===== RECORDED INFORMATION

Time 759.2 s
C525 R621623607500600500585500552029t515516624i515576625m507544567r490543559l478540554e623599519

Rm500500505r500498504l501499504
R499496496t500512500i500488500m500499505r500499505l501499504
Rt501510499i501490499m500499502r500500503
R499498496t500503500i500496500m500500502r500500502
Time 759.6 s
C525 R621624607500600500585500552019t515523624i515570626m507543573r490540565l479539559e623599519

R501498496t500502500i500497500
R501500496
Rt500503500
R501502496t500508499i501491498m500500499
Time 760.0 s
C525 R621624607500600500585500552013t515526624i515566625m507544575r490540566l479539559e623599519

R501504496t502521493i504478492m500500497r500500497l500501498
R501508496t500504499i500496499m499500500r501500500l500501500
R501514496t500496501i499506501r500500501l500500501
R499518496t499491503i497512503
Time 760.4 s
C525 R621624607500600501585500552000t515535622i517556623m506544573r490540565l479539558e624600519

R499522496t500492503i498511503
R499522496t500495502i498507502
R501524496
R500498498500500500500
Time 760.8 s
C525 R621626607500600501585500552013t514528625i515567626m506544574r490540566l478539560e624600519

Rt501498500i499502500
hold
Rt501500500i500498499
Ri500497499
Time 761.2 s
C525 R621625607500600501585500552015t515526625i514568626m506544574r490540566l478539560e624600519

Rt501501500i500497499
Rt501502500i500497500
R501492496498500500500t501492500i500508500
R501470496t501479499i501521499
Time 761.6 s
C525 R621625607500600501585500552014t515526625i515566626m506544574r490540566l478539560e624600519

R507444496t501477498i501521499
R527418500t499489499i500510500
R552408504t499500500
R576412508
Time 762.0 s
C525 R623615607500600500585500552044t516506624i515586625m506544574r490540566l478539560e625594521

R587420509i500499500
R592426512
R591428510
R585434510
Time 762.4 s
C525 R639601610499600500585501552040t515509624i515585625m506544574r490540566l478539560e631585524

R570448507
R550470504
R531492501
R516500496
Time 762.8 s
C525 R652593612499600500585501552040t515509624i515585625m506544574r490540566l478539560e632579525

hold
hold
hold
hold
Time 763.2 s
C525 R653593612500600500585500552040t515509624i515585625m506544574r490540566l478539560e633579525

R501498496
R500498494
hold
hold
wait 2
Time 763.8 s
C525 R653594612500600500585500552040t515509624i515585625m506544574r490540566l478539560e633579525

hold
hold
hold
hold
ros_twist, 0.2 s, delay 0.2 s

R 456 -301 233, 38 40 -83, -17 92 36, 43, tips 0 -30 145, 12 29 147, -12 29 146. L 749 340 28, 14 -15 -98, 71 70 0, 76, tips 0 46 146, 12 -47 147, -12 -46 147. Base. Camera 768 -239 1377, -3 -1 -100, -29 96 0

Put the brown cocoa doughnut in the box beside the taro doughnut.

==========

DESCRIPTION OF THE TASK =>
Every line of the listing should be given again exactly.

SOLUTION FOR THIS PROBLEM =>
Time 759.2 s
C525 R621623607500600500585500552029t515516624i515576625m507544567r490543559l478540554e623599519

Rm500500505r500498504l501499504
R499496496t500512500i500488500m500499505r500499505l501499504
Rt501510499i501490499m500499502r500500503
R499498496t500503500i500496500m500500502r500500502
Time 759.6 s
C525 R621624607500600500585500552019t515523624i515570626m507543573r490540565l479539559e623599519

R501498496t500502500i500497500
R501500496
Rt500503500
R501502496t500508499i501491498m500500499
Time 760.0 s
C525 R621624607500600500585500552013t515526624i515566625m507544575r490540566l479539559e623599519

R501504496t502521493i504478492m500500497r500500497l500501498
R501508496t500504499i500496499m499500500r501500500l500501500
R501514496t500496501i499506501r500500501l500500501
R499518496t499491503i497512503
Time 760.4 s
C525 R621624607500600501585500552000t515535622i517556623m506544573r490540565l479539558e624600519

R499522496t500492503i498511503
R499522496t500495502i498507502
R501524496
R500498498500500500500
Time 760.8 s
C525 R621626607500600501585500552013t514528625i515567626m506544574r490540566l478539560e624600519

Rt501498500i499502500
hold
Rt501500500i500498499
Ri500497499
Time 761.2 s
C525 R621625607500600501585500552015t515526625i514568626m506544574r490540566l478539560e624600519

Rt501501500i500497499
Rt501502500i500497500
R501492496498500500500t501492500i500508500
R501470496t501479499i501521499
Time 761.6 s
C525 R621625607500600501585500552014t515526625i515566626m506544574r490540566l478539560e624600519

R507444496t501477498i501521499
R527418500t499489499i500510500
R552408504t499500500
R576412508
Time 762.0 s
C525 R623615607500600500585500552044t516506624i515586625m506544574r490540566l478539560e625594521

R587420509i500499500
R592426512
R591428510
R585434510
Time 762.4 s
C525 R639601610499600500585501552040t515509624i515585625m506544574r490540566l478539560e631585524

R570448507
R550470504
R531492501
R516500496
Time 762.8 s
C525 R652593612499600500585501552040t515509624i515585625m506544574r490540566l478539560e632579525

hold
hold
hold
hold
Time 763.2 s
C525 R653593612500600500585500552040t515509624i515585625m506544574r490540566l478539560e633579525

R501498496
R500498494
hold
hold
wait 2
Time 763.8 s
C525 R653594612500600500585500552040t515509624i515585625m506544574r490540566l478539560e633579525

hold
hold
hold
hold
ros_twist, 0.2 s, delay 0.2 s

R 456 -301 233, 38 40 -83, -17 92 36, 43, tips 0 -30 145, 12 29 147, -12 29 146. L 749 340 28, 14 -15 -98, 71 70 0, 76, tips 0 46 146, 12 -47 147, -12 -46 147. Base. Camera 768 -239 1377, -3 -1 -100, -29 96 0

Put the brown cocoa doughnut in the box beside the taro doughnut.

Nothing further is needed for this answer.